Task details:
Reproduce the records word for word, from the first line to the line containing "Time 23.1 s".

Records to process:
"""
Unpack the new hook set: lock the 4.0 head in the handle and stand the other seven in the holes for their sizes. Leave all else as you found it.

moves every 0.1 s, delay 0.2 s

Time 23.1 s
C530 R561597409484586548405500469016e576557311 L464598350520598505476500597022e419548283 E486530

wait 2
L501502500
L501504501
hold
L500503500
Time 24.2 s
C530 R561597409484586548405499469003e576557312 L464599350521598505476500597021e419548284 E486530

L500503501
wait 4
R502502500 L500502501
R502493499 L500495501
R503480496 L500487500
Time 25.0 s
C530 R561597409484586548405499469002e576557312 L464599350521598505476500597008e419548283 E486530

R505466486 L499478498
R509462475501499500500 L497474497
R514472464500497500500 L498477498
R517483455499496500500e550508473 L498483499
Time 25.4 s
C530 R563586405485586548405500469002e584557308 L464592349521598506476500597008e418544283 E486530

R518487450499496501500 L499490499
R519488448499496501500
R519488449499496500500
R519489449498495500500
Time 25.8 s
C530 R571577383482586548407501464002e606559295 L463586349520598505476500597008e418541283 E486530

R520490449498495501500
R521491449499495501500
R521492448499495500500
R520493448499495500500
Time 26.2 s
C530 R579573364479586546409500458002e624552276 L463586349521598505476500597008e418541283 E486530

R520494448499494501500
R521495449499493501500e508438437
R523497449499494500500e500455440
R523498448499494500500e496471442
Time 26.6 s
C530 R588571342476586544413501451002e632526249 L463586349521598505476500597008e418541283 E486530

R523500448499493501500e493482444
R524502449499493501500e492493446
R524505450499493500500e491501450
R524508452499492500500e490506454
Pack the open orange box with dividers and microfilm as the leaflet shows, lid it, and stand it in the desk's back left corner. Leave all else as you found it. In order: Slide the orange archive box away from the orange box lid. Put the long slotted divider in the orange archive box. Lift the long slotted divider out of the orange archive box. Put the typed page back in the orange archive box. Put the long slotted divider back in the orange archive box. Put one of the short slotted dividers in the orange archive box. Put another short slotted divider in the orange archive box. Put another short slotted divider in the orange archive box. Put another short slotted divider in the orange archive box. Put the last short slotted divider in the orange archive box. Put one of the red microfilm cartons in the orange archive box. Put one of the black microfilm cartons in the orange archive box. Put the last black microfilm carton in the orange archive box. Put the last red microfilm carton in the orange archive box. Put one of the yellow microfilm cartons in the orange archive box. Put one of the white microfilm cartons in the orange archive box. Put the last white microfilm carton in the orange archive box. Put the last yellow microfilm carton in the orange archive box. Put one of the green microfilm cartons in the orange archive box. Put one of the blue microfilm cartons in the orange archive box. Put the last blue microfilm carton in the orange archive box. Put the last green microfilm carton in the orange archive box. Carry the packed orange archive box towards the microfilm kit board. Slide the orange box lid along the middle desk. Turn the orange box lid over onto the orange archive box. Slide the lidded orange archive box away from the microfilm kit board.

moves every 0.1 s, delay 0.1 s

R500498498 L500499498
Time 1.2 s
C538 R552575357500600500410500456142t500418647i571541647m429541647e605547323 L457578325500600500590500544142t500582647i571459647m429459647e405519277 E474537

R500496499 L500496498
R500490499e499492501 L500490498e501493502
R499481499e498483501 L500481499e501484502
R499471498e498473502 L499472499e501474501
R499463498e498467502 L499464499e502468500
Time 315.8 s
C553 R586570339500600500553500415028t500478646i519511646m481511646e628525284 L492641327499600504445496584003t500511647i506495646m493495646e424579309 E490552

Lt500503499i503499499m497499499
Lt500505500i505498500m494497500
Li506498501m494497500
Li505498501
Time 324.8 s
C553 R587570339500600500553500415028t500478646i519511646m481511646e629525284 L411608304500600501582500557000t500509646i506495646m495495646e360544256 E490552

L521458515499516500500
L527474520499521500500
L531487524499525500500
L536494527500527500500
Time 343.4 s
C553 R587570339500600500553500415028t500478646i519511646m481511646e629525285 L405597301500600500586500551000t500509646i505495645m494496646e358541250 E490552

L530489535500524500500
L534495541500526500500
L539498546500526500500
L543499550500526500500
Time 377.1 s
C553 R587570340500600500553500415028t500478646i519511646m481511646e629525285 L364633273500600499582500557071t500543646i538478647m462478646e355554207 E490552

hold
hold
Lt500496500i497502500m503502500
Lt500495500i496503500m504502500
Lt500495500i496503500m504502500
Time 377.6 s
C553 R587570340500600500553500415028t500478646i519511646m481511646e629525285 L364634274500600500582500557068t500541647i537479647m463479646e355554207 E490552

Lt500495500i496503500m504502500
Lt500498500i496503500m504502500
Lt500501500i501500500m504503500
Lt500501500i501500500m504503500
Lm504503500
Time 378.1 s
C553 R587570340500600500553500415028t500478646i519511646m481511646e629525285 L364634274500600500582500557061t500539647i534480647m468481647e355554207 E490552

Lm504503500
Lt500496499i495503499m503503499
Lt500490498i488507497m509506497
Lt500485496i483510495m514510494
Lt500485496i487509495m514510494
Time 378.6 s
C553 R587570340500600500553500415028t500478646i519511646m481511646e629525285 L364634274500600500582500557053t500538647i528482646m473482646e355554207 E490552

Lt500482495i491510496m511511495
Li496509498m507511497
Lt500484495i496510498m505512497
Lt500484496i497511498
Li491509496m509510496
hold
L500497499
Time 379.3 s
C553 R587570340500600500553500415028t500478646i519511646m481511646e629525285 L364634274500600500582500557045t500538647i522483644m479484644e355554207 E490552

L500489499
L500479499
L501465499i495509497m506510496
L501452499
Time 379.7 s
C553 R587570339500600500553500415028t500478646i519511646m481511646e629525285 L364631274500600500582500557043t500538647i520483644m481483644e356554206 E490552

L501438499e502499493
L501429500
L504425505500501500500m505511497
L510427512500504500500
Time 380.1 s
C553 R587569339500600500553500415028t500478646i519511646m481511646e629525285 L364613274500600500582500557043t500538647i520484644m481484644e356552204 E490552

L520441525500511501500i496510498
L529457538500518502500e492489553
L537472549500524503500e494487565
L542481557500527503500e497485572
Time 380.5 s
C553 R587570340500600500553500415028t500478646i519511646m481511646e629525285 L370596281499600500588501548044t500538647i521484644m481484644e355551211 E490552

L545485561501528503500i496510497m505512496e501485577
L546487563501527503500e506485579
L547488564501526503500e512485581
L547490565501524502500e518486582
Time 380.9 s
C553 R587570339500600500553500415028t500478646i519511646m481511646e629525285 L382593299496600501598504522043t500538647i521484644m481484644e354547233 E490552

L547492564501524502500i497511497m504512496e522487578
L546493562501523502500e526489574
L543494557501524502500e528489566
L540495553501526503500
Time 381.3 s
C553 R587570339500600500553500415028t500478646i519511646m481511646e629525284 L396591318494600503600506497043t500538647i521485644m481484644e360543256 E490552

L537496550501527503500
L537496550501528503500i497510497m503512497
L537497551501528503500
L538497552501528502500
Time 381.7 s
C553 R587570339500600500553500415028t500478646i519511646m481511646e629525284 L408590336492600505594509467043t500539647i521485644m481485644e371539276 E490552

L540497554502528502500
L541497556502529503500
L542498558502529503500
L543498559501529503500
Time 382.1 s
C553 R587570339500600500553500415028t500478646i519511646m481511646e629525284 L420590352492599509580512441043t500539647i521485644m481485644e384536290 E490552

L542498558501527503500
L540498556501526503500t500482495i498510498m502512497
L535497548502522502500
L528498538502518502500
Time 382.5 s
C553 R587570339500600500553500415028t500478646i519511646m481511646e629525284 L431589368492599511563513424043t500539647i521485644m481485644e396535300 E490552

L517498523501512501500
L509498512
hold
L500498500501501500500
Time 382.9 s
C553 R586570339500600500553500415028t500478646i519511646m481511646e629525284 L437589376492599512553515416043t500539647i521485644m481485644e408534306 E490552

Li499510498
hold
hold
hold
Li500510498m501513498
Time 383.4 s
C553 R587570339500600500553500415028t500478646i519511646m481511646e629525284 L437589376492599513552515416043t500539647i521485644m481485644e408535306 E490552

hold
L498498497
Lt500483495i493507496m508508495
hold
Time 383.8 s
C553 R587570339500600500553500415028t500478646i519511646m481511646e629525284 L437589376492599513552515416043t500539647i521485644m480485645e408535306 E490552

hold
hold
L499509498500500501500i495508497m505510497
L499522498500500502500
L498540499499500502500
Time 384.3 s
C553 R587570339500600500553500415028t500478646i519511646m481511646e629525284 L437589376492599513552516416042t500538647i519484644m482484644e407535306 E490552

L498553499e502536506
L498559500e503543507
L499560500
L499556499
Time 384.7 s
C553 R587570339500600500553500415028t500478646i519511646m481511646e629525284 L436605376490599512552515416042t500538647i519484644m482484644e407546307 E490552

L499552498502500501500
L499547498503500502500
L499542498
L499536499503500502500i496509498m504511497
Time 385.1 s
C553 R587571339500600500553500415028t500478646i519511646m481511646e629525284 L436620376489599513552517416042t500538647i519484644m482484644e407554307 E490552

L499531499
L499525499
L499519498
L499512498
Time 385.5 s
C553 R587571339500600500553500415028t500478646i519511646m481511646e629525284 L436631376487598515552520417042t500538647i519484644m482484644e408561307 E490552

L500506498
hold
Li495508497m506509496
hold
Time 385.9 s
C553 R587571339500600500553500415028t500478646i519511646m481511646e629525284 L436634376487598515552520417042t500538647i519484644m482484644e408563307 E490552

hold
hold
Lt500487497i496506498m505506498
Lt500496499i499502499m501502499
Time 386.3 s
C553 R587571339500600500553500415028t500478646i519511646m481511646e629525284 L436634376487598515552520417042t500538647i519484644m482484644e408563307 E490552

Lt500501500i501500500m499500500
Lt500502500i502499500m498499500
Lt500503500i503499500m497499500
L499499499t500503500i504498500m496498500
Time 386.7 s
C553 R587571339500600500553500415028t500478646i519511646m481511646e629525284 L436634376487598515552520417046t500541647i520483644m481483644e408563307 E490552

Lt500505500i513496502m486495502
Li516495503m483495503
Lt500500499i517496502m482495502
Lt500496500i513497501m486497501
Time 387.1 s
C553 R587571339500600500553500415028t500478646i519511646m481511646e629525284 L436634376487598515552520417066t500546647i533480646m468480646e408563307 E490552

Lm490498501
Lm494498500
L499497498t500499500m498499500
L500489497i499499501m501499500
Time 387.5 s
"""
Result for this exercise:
Unpack the new hook set: lock the 4.0 head in the handle and stand the other seven in the holes for their sizes. Leave all else as you found it.

moves every 0.1 s, delay 0.2 s

Time 23.1 s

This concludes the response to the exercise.